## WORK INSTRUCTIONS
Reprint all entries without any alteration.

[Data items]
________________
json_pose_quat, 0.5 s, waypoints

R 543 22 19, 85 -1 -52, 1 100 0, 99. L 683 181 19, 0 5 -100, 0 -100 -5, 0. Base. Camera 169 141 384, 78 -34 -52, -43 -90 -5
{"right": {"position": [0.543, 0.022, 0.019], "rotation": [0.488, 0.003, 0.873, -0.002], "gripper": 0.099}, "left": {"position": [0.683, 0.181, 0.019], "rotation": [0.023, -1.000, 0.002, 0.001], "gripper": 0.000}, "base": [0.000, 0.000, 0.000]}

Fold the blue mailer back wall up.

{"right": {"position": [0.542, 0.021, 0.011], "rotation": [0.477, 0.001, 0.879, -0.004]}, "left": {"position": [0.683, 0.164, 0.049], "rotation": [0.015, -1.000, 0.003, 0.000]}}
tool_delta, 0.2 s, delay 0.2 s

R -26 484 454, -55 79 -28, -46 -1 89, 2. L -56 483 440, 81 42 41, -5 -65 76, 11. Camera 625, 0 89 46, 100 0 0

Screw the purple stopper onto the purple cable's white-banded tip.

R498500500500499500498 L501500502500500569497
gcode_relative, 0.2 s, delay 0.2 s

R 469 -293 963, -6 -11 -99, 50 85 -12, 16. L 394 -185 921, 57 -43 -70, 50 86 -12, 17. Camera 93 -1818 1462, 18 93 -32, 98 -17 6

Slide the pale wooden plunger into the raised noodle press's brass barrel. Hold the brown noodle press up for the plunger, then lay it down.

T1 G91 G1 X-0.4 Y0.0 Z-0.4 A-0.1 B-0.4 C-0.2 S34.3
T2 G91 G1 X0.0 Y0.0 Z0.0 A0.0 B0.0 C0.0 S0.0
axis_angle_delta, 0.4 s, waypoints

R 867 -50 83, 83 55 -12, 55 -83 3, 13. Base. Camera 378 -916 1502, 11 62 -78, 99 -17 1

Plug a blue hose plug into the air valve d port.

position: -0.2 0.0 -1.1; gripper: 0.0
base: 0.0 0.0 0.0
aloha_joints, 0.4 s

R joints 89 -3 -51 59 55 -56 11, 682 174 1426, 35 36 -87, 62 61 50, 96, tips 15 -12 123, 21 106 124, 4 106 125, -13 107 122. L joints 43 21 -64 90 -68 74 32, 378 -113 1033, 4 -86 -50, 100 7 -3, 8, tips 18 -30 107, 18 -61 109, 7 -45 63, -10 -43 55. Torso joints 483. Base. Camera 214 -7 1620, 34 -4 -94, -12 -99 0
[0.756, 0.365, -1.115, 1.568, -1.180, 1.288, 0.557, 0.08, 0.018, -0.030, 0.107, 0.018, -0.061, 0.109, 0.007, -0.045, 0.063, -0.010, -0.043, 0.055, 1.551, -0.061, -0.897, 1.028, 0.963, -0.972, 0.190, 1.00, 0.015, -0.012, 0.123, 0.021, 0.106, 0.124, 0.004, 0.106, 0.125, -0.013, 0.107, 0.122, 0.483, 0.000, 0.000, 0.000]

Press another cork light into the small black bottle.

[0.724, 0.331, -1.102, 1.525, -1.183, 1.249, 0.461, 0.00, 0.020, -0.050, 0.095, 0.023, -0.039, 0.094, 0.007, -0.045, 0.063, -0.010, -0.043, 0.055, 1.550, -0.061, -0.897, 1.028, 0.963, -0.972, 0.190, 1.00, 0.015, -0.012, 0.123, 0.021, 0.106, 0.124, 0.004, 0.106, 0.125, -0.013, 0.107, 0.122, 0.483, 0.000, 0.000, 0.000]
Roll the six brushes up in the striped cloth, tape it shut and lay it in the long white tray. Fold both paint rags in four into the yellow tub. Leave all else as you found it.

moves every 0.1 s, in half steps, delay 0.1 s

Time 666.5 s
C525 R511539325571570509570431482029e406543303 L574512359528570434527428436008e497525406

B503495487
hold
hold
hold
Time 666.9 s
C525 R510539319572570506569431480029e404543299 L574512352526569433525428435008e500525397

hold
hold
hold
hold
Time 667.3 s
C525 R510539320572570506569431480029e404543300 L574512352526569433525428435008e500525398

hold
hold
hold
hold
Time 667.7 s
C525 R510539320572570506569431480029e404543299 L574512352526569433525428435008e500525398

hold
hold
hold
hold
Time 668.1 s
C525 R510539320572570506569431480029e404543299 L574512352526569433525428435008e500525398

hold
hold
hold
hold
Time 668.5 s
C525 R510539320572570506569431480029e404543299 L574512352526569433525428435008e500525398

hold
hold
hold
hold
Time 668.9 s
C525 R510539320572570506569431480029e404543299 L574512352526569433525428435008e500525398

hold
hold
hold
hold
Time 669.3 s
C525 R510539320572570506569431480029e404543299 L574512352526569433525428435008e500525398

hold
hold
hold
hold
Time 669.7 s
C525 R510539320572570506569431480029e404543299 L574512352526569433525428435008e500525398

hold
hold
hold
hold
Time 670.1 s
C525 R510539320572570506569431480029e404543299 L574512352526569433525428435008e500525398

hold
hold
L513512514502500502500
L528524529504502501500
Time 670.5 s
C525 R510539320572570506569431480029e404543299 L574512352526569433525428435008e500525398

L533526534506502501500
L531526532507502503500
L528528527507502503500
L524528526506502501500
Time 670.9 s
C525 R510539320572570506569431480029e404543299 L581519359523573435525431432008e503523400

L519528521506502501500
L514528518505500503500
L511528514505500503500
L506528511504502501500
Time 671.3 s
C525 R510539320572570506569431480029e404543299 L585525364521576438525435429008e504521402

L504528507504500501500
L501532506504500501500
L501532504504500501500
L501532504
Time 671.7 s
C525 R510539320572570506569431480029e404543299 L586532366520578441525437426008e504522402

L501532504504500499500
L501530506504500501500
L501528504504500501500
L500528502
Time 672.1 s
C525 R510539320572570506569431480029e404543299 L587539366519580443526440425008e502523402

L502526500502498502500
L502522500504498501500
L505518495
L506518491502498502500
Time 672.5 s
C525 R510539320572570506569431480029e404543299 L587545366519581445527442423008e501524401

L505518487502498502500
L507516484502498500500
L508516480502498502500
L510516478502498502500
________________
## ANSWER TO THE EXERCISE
json_pose_quat, 0.5 s, waypoints

R 543 22 19, 85 -1 -52, 1 100 0, 99. L 683 181 19, 0 5 -100, 0 -100 -5, 0. Base. Camera 169 141 384, 78 -34 -52, -43 -90 -5
{"right": {"position": [0.543, 0.022, 0.019], "rotation": [0.488, 0.003, 0.873, -0.002], "gripper": 0.099}, "left": {"position": [0.683, 0.181, 0.019], "rotation": [0.023, -1.000, 0.002, 0.001], "gripper": 0.000}, "base": [0.000, 0.000, 0.000]}

Fold the blue mailer back wall up.

{"right": {"position": [0.542, 0.021, 0.011], "rotation": [0.477, 0.001, 0.879, -0.004]}, "left": {"position": [0.683, 0.164, 0.049], "rotation": [0.015, -1.000, 0.003, 0.000]}}
tool_delta, 0.2 s, delay 0.2 s

R -26 484 454, -55 79 -28, -46 -1 89, 2. L -56 483 440, 81 42 41, -5 -65 76, 11. Camera 625, 0 89 46, 100 0 0

Screw the purple stopper onto the purple cable's white-banded tip.

R498500500500499500498 L501500502500500569497
gcode_relative, 0.2 s, delay 0.2 s

R 469 -293 963, -6 -11 -99, 50 85 -12, 16. L 394 -185 921, 57 -43 -70, 50 86 -12, 17. Camera 93 -1818 1462, 18 93 -32, 98 -17 6

Slide the pale wooden plunger into the raised noodle press's brass barrel. Hold the brown noodle press up for the plunger, then lay it down.

T1 G91 G1 X-0.4 Y0.0 Z-0.4 A-0.1 B-0.4 C-0.2 S34.3
T2 G91 G1 X0.0 Y0.0 Z0.0 A0.0 B0.0 C0.0 S0.0
axis_angle_delta, 0.4 s, waypoints

R 867 -50 83, 83 55 -12, 55 -83 3, 13. Base. Camera 378 -916 1502, 11 62 -78, 99 -17 1

Plug a blue hose plug into the air valve d port.

position: -0.2 0.0 -1.1; gripper: 0.0
base: 0.0 0.0 0.0
aloha_joints, 0.4 s

R joints 89 -3 -51 59 55 -56 11, 682 174 1426, 35 36 -87, 62 61 50, 96, tips 15 -12 123, 21 106 124, 4 106 125, -13 107 122. L joints 43 21 -64 90 -68 74 32, 378 -113 1033, 4 -86 -50, 100 7 -3, 8, tips 18 -30 107, 18 -61 109, 7 -45 63, -10 -43 55. Torso joints 483. Base. Camera 214 -7 1620, 34 -4 -94, -12 -99 0
[0.756, 0.365, -1.115, 1.568, -1.180, 1.288, 0.557, 0.08, 0.018, -0.030, 0.107, 0.018, -0.061, 0.109, 0.007, -0.045, 0.063, -0.010, -0.043, 0.055, 1.551, -0.061, -0.897, 1.028, 0.963, -0.972, 0.190, 1.00, 0.015, -0.012, 0.123, 0.021, 0.106, 0.124, 0.004, 0.106, 0.125, -0.013, 0.107, 0.122, 0.483, 0.000, 0.000, 0.000]

Press another cork light into the small black bottle.

[0.724, 0.331, -1.102, 1.525, -1.183, 1.249, 0.461, 0.00, 0.020, -0.050, 0.095, 0.023, -0.039, 0.094, 0.007, -0.045, 0.063, -0.010, -0.043, 0.055, 1.550, -0.061, -0.897, 1.028, 0.963, -0.972, 0.190, 1.00, 0.015, -0.012, 0.123, 0.021, 0.106, 0.124, 0.004, 0.106, 0.125, -0.013, 0.107, 0.122, 0.483, 0.000, 0.000, 0.000]
Roll the six brushes up in the striped cloth, tape it shut and lay it in the long white tray. Fold both paint rags in four into the yellow tub. Leave all else as you found it.

moves every 0.1 s, in half steps, delay 0.1 s

Time 666.5 s
C525 R511539325571570509570431482029e406543303 L574512359528570434527428436008e497525406

B503495487
hold
hold
hold
Time 666.9 s
C525 R510539319572570506569431480029e404543299 L574512352526569433525428435008e500525397

hold
hold
hold
hold
Time 667.3 s
C525 R510539320572570506569431480029e404543300 L574512352526569433525428435008e500525398

hold
hold
hold
hold
Time 667.7 s
C525 R510539320572570506569431480029e404543299 L574512352526569433525428435008e500525398

hold
hold
hold
hold
Time 668.1 s
C525 R510539320572570506569431480029e404543299 L574512352526569433525428435008e500525398

hold
hold
hold
hold
Time 668.5 s
C525 R510539320572570506569431480029e404543299 L574512352526569433525428435008e500525398

hold
hold
hold
hold
Time 668.9 s
C525 R510539320572570506569431480029e404543299 L574512352526569433525428435008e500525398

hold
hold
hold
hold
Time 669.3 s
C525 R510539320572570506569431480029e404543299 L574512352526569433525428435008e500525398

hold
hold
hold
hold
Time 669.7 s
C525 R510539320572570506569431480029e404543299 L574512352526569433525428435008e500525398

hold
hold
hold
hold
Time 670.1 s
C525 R510539320572570506569431480029e404543299 L574512352526569433525428435008e500525398

hold
hold
L513512514502500502500
L528524529504502501500
Time 670.5 s
C525 R510539320572570506569431480029e404543299 L574512352526569433525428435008e500525398

L533526534506502501500
L531526532507502503500
L528528527507502503500
L524528526506502501500
Time 670.9 s
C525 R510539320572570506569431480029e404543299 L581519359523573435525431432008e503523400

L519528521506502501500
L514528518505500503500
L511528514505500503500
L506528511504502501500
Time 671.3 s
C525 R510539320572570506569431480029e404543299 L585525364521576438525435429008e504521402

L504528507504500501500
L501532506504500501500
L501532504504500501500
L501532504
Time 671.7 s
C525 R510539320572570506569431480029e404543299 L586532366520578441525437426008e504522402

L501532504504500499500
L501530506504500501500
L501528504504500501500
L500528502
Time 672.1 s
C525 R510539320572570506569431480029e404543299 L587539366519580443526440425008e502523402

L502526500502498502500
L502522500504498501500
L505518495
L506518491502498502500
Time 672.5 s
C525 R510539320572570506569431480029e404543299 L587545366519581445527442423008e501524401

L505518487502498502500
L507516484502498500500
L508516480502498502500
L510516478502498502500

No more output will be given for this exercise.